Some people walk around with heel spurs everyday and have no idea there’s an extra bony protrusion on the bottom of their heel. Unfortunately, others aren’t so lucky. For people who have larger heel spurs or wear shoes that promote the growth of heel spurs, the condition can be painful. So can shoes cause heel spurs?
Symptoms of Heel Spurs
You might notice a sharp, localized pain and visible inflammation, especially towards the front of the heel. Heel spurs don’t always occur alongside plantar fasciitis. Still it proves very common to see both. After all, plantar fasciitis often contributes to the creation of a heel spur. If this is the case for you, you may notice that your pain is more severe first thing in the morning. It generally fades from there only to flare up every time you stand after sitting for a prolonged period of time.
Are these symptoms sounding familiar? Then the good news is that your condition should be relatively easy to diagnose and treat. With the help of the Heel Pain Institute of California, you will be able to address the underlying causes of your heel pain directly, offering long-lasting relief. In some cases, this may require minimally invasive heel surgery, but many patients get relief simply by changing up their footwear and using a few short-term medical interventions.

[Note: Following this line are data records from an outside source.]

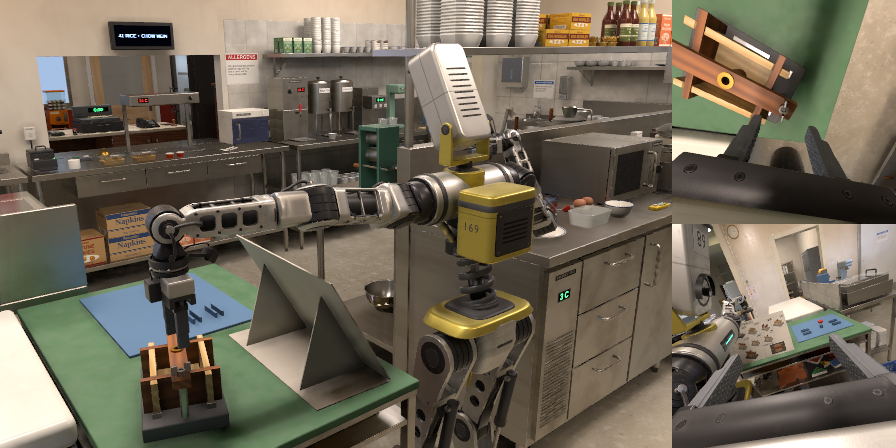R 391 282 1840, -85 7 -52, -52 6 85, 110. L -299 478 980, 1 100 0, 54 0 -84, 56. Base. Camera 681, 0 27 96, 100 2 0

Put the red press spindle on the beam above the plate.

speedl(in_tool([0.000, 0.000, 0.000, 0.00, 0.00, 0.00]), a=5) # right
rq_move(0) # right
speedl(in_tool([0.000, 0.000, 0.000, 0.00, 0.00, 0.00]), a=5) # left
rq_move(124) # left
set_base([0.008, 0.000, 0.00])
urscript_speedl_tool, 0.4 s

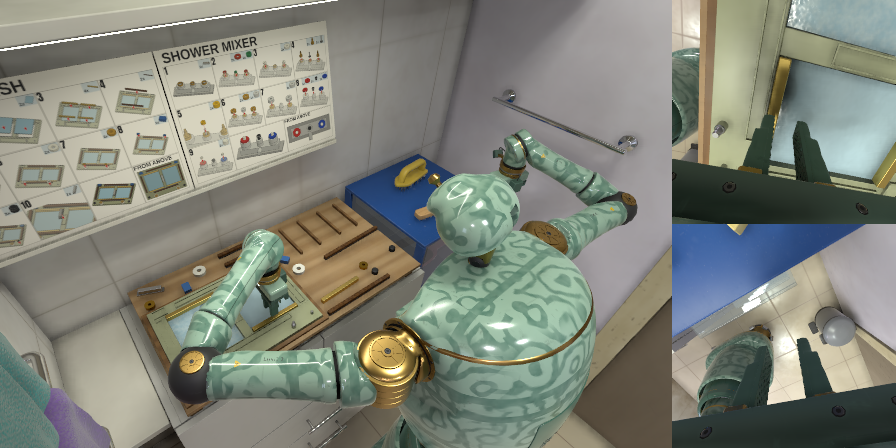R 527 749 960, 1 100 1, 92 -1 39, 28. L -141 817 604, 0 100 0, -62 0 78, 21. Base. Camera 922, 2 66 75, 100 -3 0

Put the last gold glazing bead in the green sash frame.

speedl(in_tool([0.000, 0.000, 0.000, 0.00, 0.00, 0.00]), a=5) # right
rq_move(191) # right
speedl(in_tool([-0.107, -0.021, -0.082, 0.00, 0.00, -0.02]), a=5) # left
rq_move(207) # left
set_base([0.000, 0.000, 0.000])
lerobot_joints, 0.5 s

Can Shoes Cause Heel Spurs?
There are a number of possible causes for heel spurs, including arthritis, excess body weight, and gait issues. With that said, the quality of your shoes is one of the most likely candidates. Unfortunately, the relationship between poor quality or poorly fitting shoes and heel spurs isn’t necessarily an easy one to explain. So, it helps to break it down into separate parts.

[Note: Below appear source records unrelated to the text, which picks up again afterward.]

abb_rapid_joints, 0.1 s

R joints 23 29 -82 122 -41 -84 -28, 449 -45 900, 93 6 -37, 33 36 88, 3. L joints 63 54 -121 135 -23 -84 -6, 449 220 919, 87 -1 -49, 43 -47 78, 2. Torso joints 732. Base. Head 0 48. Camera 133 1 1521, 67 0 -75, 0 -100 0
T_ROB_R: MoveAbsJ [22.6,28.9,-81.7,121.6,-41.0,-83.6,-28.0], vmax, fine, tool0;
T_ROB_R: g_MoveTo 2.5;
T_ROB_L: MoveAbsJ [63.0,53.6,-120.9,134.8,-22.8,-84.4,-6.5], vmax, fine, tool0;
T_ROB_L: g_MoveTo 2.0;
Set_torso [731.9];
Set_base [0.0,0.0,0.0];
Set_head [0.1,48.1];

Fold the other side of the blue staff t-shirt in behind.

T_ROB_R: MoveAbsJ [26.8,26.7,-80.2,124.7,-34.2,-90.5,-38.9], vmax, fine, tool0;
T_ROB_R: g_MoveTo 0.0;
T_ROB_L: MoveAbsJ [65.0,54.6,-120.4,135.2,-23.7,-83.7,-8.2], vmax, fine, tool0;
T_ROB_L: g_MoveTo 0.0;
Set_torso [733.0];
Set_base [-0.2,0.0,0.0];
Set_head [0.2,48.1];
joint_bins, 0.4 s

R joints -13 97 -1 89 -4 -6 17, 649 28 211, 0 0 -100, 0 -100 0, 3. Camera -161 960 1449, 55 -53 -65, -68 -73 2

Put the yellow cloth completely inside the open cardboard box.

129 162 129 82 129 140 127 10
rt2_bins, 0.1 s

- The Plantar Fascia: The plantar fascia is the ligament that runs from the ball of your foot to the back of your heel. Its primary function is shock absorption, while supporting the middle of your foot.
- The Wrong Shoes: Unfortunately, wearing shoes that lack arch support or fit poorly can put the plantar fascia under additional strain. Stilettos and flip-flops are some of the worst offenders. In addition to specific shoe types, repetitive, pounding activities like running or jumping rope may aggravate the plantar fascia further. Over time this excess strain makes little tears in the plantar fascia, causing plantar fasciitis.
- Plantar Fasciitis: Unless you take the time to treat plantar fasciitis by resting and switching up your footwear, it doesn’t generally get better on its own. If you just keep going like there’s nothing wrong, then the tears and inflammation will worsen.
- Heel Spurs: A heel spur can occur without an existing case of plantar fasciitis, but that’s an uncommon scenario. For many patients a heel spur results from the plantar fascia. Specifically, from pulling on the area where the ligament meets the bone of the heel. This strain and the inflammation of the plantar fascia encourage your body to build the calcium deposit known as a heel spur.
Essentially, the formation of a heel spur is the last domino in a chain of unfortunate events, but your heel pain doesn’t have to be permanent.
Treating Heel Pain
The truth is that heel spurs aren’t generally painful, but an untreated case of plantar fasciitis usually is painful. You’re likely to feel that pain along the arch and into your heel. This may make you dread getting up in the morning. The good news is that your doctor will be able to give you almost immediate relief. They can prescribe special insoles and offering short-term pain management. In the unlikely event that your heel pain doesn’t respond to initial treatments, your doctor in Los Angeles offers minimally invasive heel surgery.